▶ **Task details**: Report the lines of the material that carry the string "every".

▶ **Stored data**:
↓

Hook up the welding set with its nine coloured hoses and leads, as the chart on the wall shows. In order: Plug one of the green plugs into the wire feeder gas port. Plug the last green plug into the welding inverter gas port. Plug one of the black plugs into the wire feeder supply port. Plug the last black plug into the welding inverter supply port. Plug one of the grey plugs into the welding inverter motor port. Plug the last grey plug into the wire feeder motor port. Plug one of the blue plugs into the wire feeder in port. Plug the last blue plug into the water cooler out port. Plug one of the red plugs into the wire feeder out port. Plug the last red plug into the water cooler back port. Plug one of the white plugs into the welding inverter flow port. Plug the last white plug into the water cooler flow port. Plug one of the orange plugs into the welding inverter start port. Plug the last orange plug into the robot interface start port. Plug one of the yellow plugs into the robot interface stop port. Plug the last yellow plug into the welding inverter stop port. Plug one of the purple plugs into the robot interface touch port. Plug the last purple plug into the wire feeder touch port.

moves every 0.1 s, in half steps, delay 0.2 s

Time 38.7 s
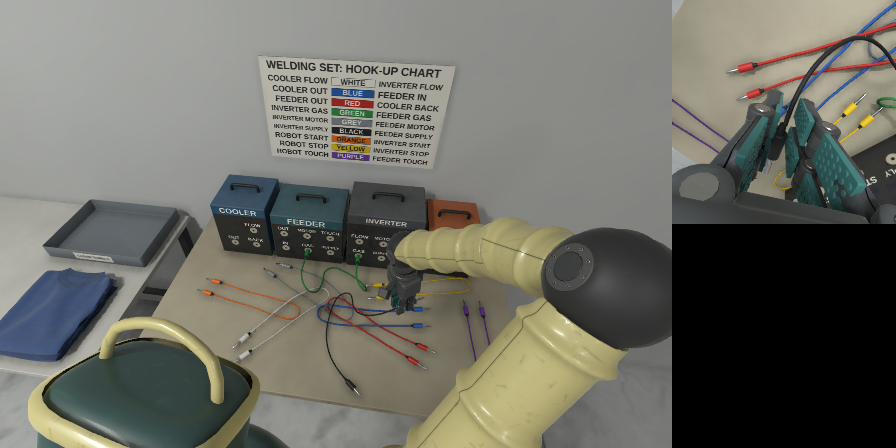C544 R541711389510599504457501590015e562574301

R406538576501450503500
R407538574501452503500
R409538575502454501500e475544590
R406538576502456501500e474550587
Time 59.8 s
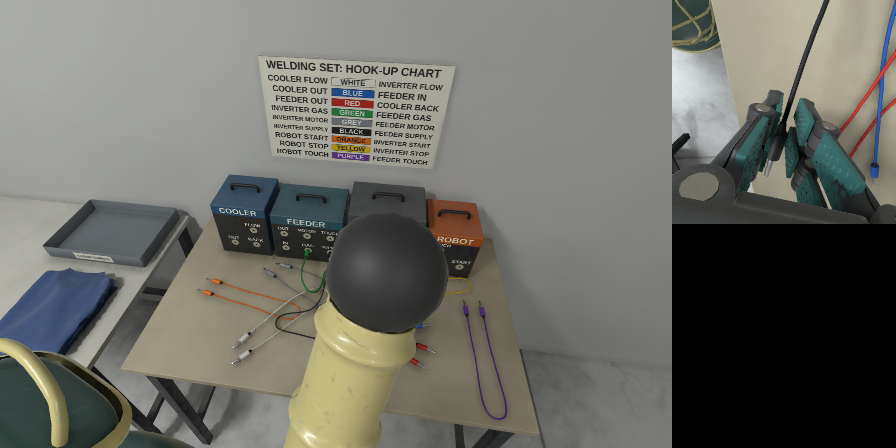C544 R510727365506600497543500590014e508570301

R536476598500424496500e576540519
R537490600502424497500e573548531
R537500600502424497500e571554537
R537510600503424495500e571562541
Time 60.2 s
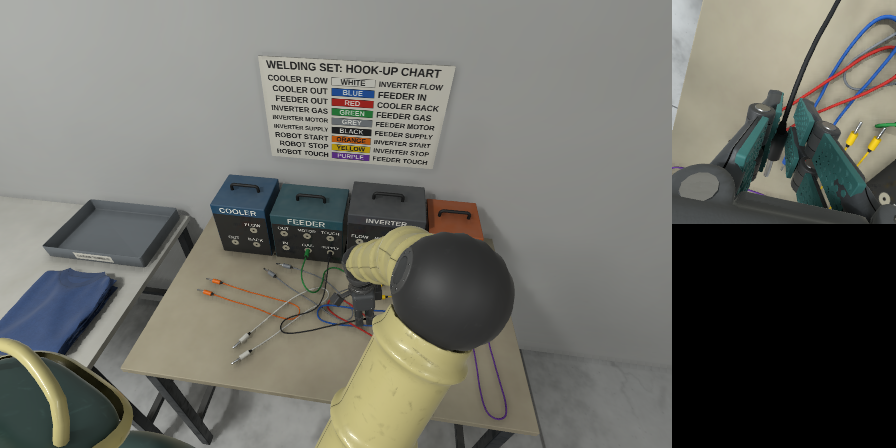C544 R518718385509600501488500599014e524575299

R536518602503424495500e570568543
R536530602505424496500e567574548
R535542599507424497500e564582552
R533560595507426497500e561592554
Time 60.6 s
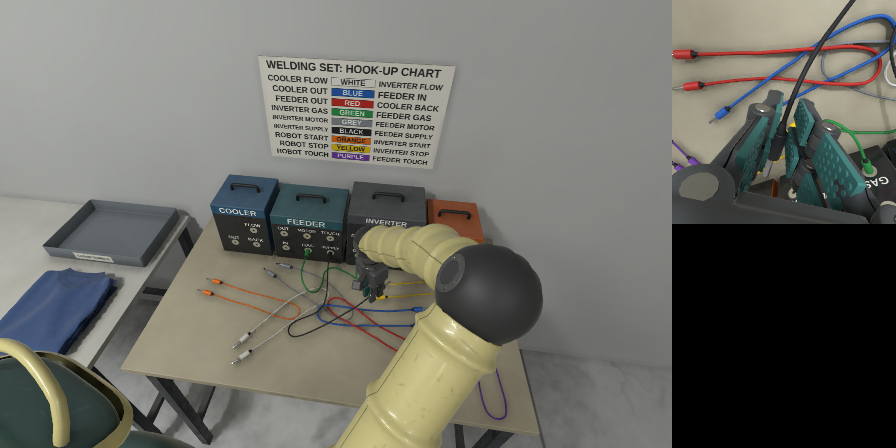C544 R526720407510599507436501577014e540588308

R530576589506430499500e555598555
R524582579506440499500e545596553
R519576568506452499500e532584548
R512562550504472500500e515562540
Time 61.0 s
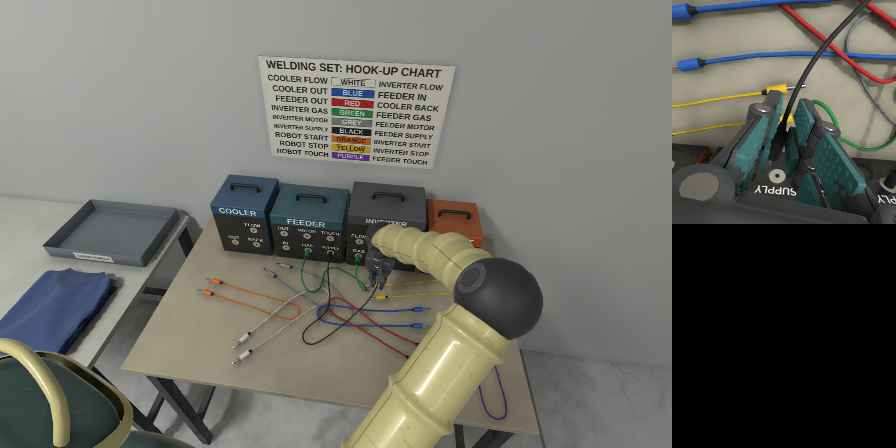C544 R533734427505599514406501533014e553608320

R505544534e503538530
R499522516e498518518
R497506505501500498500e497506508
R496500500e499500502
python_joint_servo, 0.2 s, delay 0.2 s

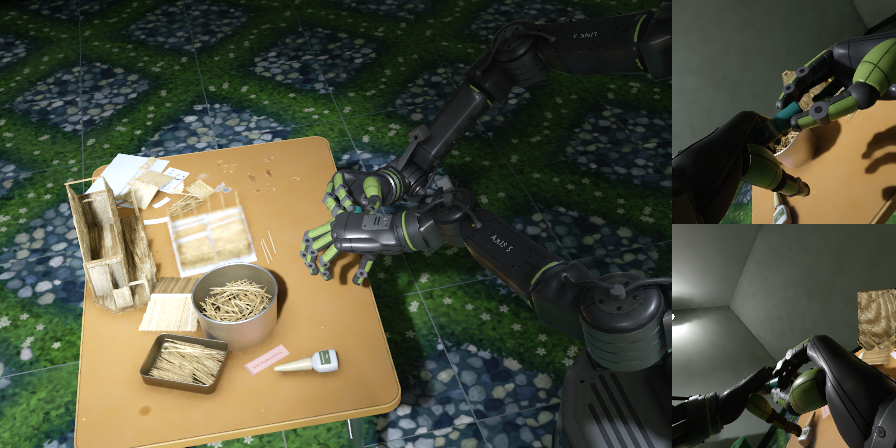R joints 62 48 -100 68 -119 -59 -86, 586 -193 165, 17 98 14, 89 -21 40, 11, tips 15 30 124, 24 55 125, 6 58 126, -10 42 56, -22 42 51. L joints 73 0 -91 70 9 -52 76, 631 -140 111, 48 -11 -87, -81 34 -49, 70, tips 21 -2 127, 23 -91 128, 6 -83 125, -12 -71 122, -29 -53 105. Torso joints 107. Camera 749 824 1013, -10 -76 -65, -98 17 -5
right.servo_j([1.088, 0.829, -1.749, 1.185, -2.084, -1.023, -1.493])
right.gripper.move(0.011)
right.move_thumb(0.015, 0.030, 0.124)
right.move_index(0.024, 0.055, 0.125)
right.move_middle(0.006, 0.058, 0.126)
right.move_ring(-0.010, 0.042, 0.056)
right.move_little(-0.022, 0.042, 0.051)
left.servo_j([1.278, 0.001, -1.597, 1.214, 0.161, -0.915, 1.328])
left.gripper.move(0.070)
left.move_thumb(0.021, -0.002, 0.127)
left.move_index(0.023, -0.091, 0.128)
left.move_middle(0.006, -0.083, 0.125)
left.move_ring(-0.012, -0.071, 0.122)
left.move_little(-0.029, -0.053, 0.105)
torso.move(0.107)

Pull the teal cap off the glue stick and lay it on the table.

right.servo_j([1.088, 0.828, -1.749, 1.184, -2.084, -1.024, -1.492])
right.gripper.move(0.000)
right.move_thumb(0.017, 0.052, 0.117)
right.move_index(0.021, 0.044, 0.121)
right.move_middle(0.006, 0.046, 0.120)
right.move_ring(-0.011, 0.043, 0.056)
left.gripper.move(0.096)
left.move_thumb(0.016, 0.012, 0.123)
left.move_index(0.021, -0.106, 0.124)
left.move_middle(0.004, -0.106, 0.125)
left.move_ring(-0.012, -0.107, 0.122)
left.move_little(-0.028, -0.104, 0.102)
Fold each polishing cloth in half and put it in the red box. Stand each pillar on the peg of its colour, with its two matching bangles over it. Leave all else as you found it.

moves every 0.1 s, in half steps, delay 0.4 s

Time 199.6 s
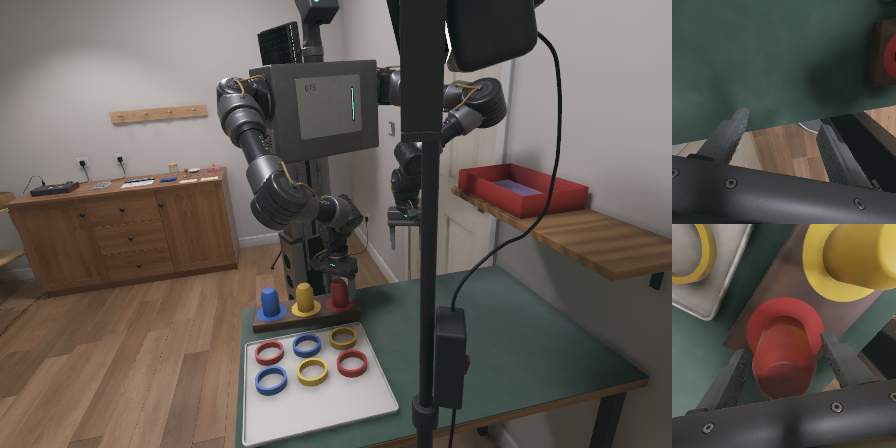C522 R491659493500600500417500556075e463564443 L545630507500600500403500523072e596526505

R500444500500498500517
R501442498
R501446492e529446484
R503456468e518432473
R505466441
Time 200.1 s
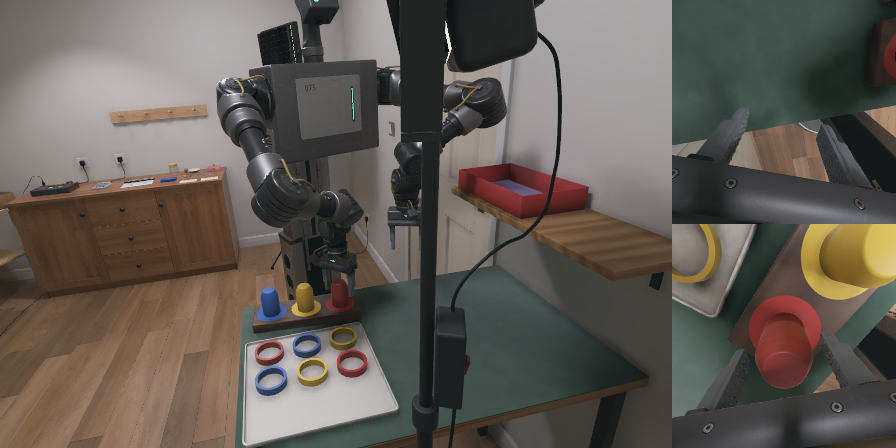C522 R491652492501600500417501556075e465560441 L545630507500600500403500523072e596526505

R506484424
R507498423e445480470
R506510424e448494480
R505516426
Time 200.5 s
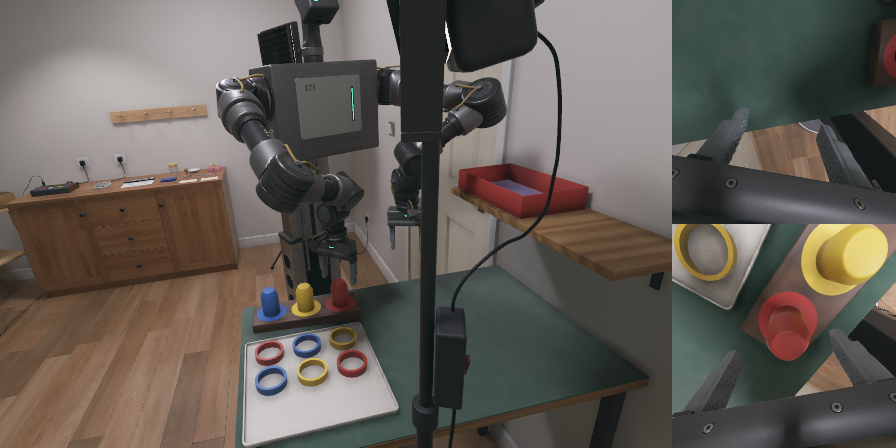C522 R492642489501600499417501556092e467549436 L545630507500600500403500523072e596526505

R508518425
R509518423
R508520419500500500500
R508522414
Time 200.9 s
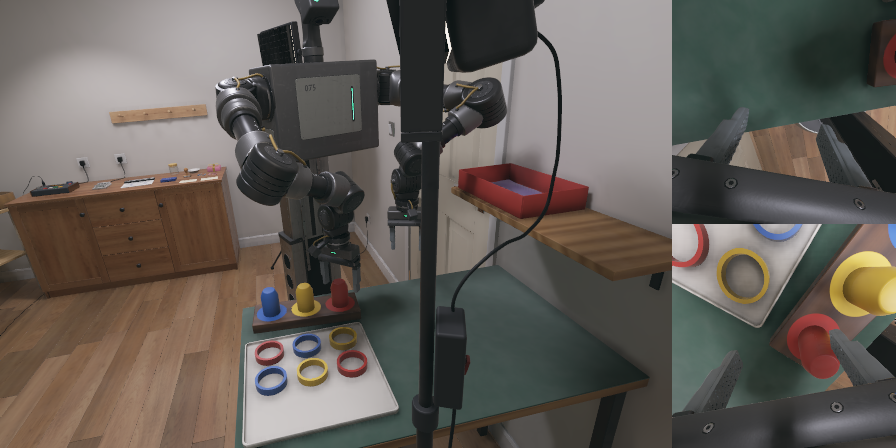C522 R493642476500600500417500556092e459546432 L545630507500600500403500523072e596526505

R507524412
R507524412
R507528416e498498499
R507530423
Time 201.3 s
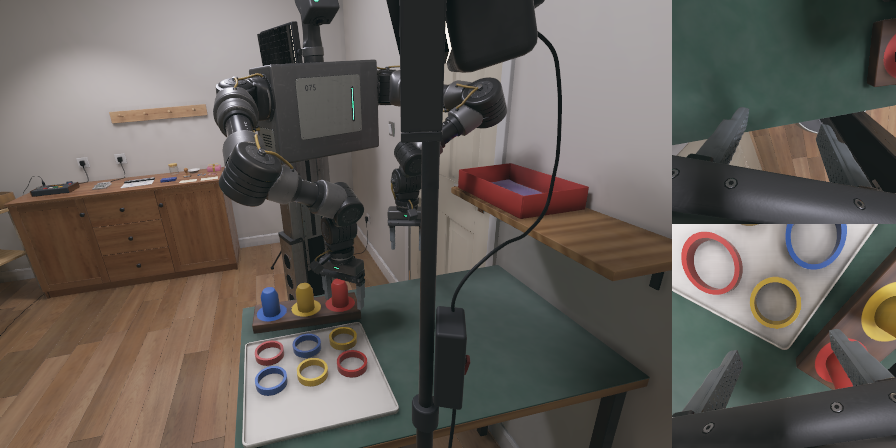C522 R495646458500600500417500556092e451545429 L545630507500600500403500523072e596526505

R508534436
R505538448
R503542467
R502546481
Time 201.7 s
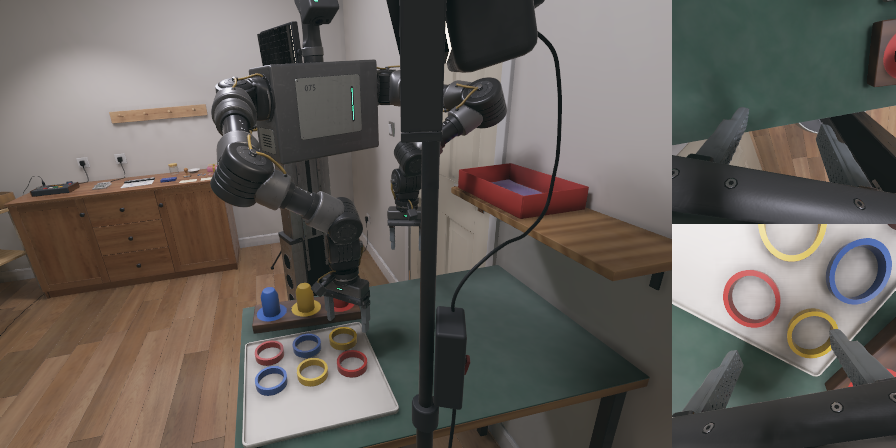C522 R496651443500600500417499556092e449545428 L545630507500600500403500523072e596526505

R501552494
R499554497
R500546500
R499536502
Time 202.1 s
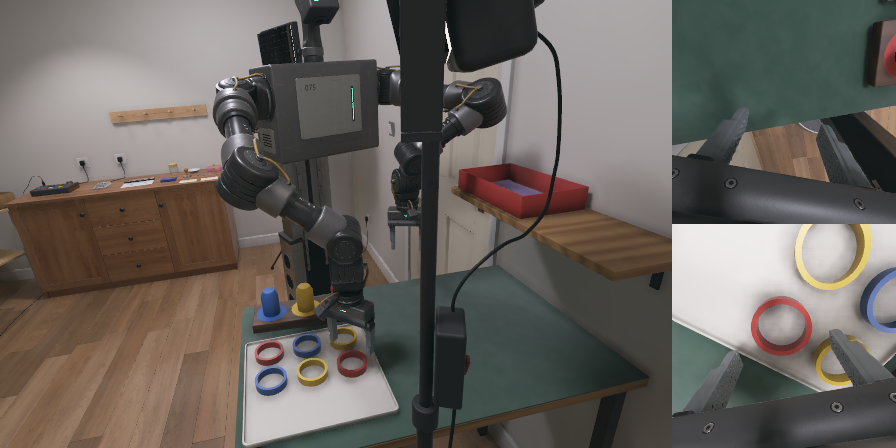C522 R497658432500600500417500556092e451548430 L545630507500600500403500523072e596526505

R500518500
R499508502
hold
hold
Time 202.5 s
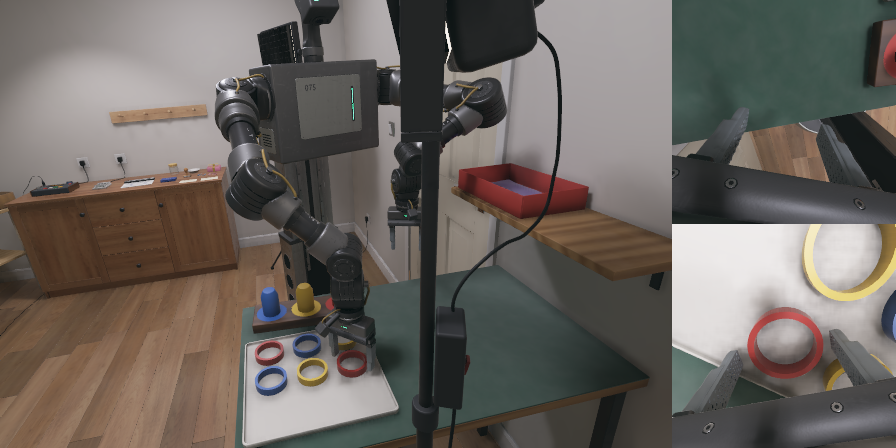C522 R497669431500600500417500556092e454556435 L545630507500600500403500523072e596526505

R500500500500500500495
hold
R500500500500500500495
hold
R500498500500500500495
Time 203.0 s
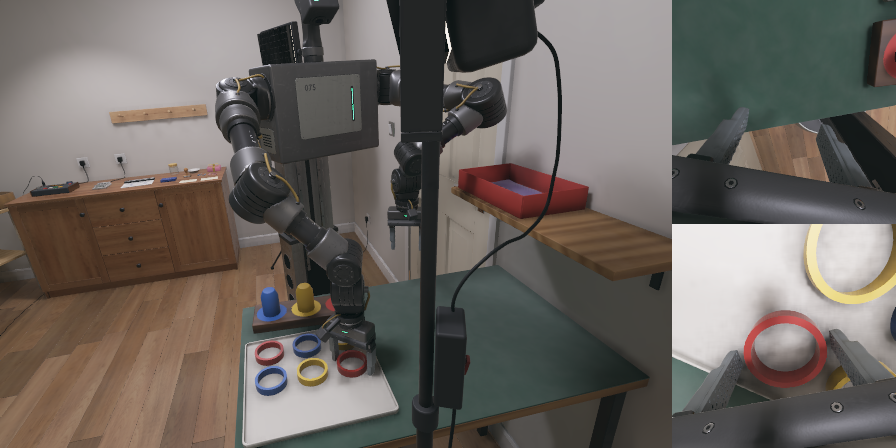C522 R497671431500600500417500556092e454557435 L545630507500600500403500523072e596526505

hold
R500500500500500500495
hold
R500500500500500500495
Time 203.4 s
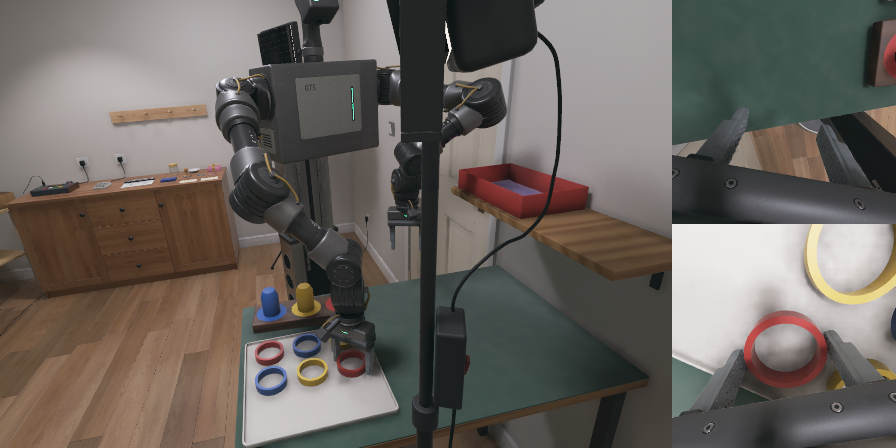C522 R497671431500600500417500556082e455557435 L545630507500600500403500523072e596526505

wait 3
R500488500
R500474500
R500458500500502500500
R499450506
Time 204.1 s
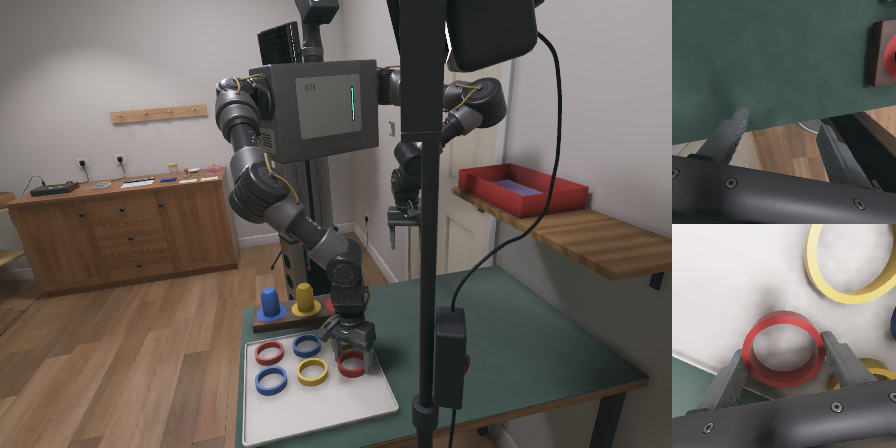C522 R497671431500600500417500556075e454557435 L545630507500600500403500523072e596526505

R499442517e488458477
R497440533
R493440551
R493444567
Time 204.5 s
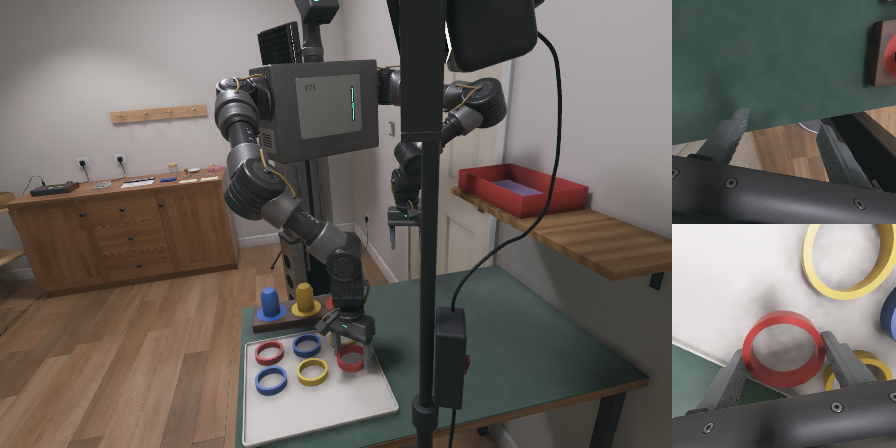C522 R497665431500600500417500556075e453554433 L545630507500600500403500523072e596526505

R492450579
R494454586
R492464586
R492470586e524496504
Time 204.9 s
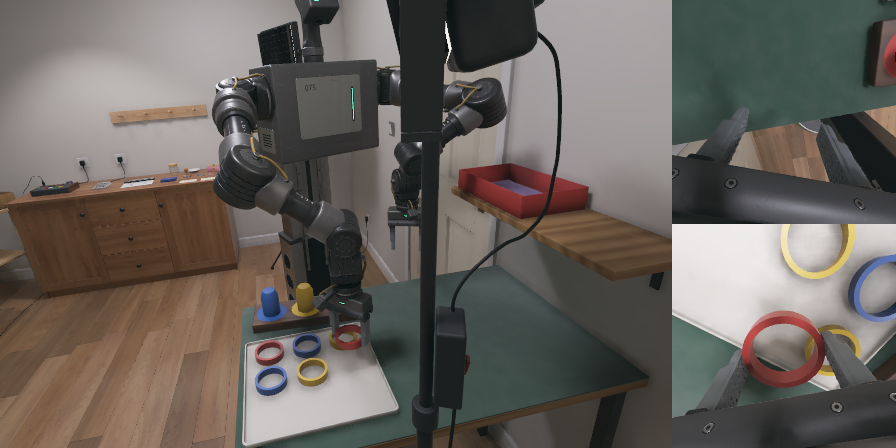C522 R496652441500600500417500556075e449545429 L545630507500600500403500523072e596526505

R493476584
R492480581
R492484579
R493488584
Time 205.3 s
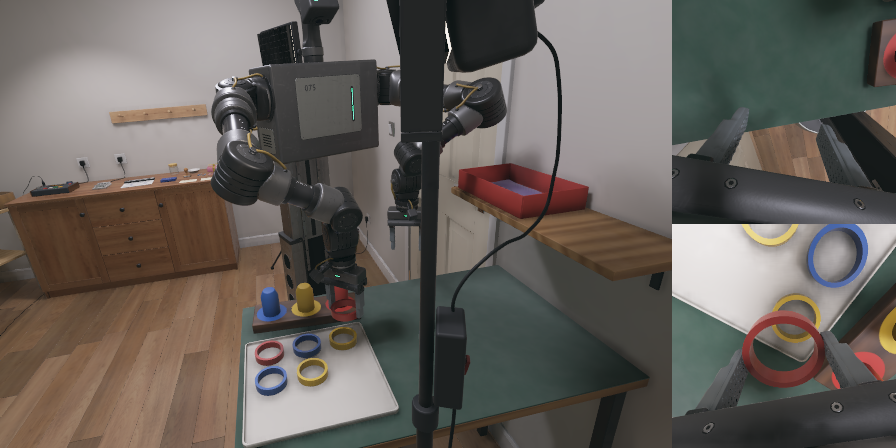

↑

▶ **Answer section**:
moves every 0.1 s, in half steps, delay 0.2 s
moves every 0.1 s, in half steps, delay 0.4 s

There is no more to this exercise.